Et parmi ces devoirs, celui de protéger son peuple.
Or, depuis le début
de la pandémie, mais pas seulement, Emmanuel Macron expose son peuple: dès les
premiers jours il a mésestimé et sous-estimé la gravité de la crise; il va
chercher des Français expatriés sur les lieux même du foyer infectieux chinois;
il répartit les expatriés dans des villages de province; il distribue les
permissions aux militaires ayant effectué ce rapatriement sanitaire, libérant
ainsi le premier feu du premier foyer; il laisse atterrir quantités d’avions
chinois sur le sol français sans qu’un véritable contrôle soit effectué aux
atterrissages -une vingtaine par jours à l’époque; il laisse les frontières
ouvertes -puis les clôt; il annonce que les écoles ne seront pas fermées -puis
il les fait fermer; il déclare nuls et non avenus les masques qui ne
serviraient à rien -puis il en commande des millions; il affirme que si l’on
n’est pas affectés on n’a pas besoin d’en porter un, mais à Mulhouse il sort en
l’arborant ostensiblement; il annonce qu’un strict confinement est nécessaire
et qu’à défaut, cette décision s’avérerait inefficace, mais il tolère que dans
les territoires perdus de la République la règle ne s’impose pas, ce qui
désigne le peuple français à ceux qui se réjouissent de pouvoir l’exposer à la
maladie et à la mort.
Quel chef peut
ainsi, dans un état qu’il a décrété de guerre, se montrer si peu chef et exposer
autant son peuple de façon régulière et continue?
Si Agnès Buzyn a
bien informé le chef de l’Etat dès décembre de l’étendue des dégâts à venir
dans le pays, et qu’il n’en a rien fait, c’est sciemment qu’Emmanuel Macron a
laissé se répandre la mort dans le pays dont il a la garde. Qu’il a laissé se
répandre et qu’il laisse répandre…
Si vraiment Macron
eut voulu être à la hauteur du général de Gaulle, il lui eut fallu lire Le Fil
de l’épée. Lire et comprendre, comprendre et agir en regard de ce qu’il aurait
lu et compris.
Dans cet ouvrage
écrit avec une plume du Grand Siècle, le général s’appuie sur Bergson pour
effectuer un portrait du chef. Selon lui, ni l’examen, ni le jugement, ni
l’intelligence ne suffisent à caractériser le grand homme, le chef. Il faut,
dit de Gaulle lecteur de Bergson, l’intuition, qui combine l’instinct et
l’intelligence. Sans intelligence, pas d’enchaînement logique ni de jugement
éclairé. Sans l’instinct, pas de perception profonde ni d’impulsion créatrice.

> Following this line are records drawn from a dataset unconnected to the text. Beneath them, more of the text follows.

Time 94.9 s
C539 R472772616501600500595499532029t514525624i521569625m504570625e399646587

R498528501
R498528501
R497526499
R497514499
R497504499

L’instinct lie à la nature. Il rend ensuite l’action possible.
Comment peut-on
penser une seule seconde qu’Emmanuel Macron disposerait d’intuition, d’instinct
et d’intelligence? Chacun a pu le voir depuis deux ans: il n’est que calcul,
communication et opportunisme. Quelle liaison cet homme entretiendrait-il avec
la nature? Aucune… Il est un produit du théâtre, de la banque, de la finance,
de la fonction publique.
Quelle liaison ce
même homme entretiendrait-il avec la culture? Aucune, sinon la relation que
chérissent les bourgeois pour lesquels elle se montre un signe d’appartenance
de classe -qui sépare les dissemblables et unit les semblables. La culture
détend le soir du travail de la banque pendant la journée. Aux heures ouvrables
on enrichit les riches et l’on appauvrit les pauvres; le soir venu, on
s’habille pour sortir au théâtre.
Comme cette engeance
se trouve loin, bien loin de ce que Bergson et de Gaulle enseignent! Instinct?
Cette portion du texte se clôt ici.